Everyone knows the author of Key Tenets of Long-Life is the famous healer Changsang from the Theophany Era. Some medical historians share the belief that this book was based on Changsang's writings, and only emerged in its current form after repeated modifications and edits by those who came later. For example, many records about the civilizations of long-life species were only discovered after the Theophany Era.

Key Tenets of Long-Life lists the physiological characteristics of twenty-six long-life species, all of which are further supported by anatomical and genetic evidence. In particular, the study of the Xianzhou natives' physiology has a profound impact on the establishment of the relevant regulations in the Ten-Lords Commission.



The Nutritional Sciences


Achievements in Alchemy
This book, compiled by the Zhuming Alchemy Commission, is a comprehensive summary of alchemical prescriptions and their smelting and refinement techniques. It is also an alchemy textbook used in the academy.

The crux of alchemy lies in synthesis and transformation. During the period before the Xianzhou set sail, alchemy was already divided into the medical and artifex branches, and the art was considered the most important cultural inheritance retained from the Primeval Imperium. In the era of the Ambrosial Arbor, medical alchemy progressed even further by leaps and bounds, illustrating the wonders of life across all its changes.

Following the Flaming Catastrophe War, many alchemical prescriptions in the Achievements in Alchemy were destroyed because of the Ambrosial Arbor and could never be restored. Nevertheless, a vast number of remedies recorded in the book can still be applied. For example, the revitalization pellet that enhances the self-healing capabilities of long-life species and the gallantry infusion that strengthens muscles and increases muscle power are military prescriptions still used even to this day.

Compendium of Remedies
This book is compiled by Dan Shu, the chief alchemist of the Luofu Alchemy Commissiono. Dan Shu's team extensively researched almost all the materia medica from the Theophany Era to the present, carefully selecting and summarizing a total of 39,500 medicinal prescriptions. About 3,726 of them were invented by Dan Shu and her team through medical practice.

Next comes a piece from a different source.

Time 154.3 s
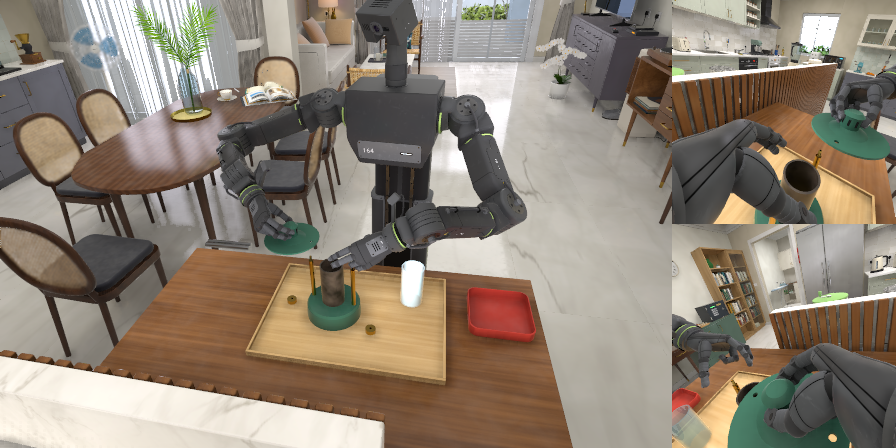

The Compendium of Remedies is widely recognized as the pinnacle of pharmacological achievements in Xianzhou's 8,000-year history. The book categorizes all the prescriptions into 28 sections based no the ailments they treat. Among them, the volumes of the Vasculature Section, the Orthopedic Section, and the Transfiguration Section are the most complete and detailed. The Gourd-Born Section and the Hatching-Born Section encompass the medical techniques of the foxians and Vidyadhara. The Mara Section is the most impressive, as it compiles the latest research findings on the study of mara-struck conditions over the past few centuries. After this book was published, it immediately became a must-have guidebook for every alchemist of the Alchemy Commission. It's also designated as the official textbook for all related disciplines in the academy.

Due to various reasons, the Alchemy Commission has irrevocably gone downhill. Against the historical backdrop of the Alchemy Commission, the birth of the Compendium of Remedies is undoubtedly a boost of confidence that encourages the Alchemy Commission to start exploring the value and meaning of its existence in modern society again.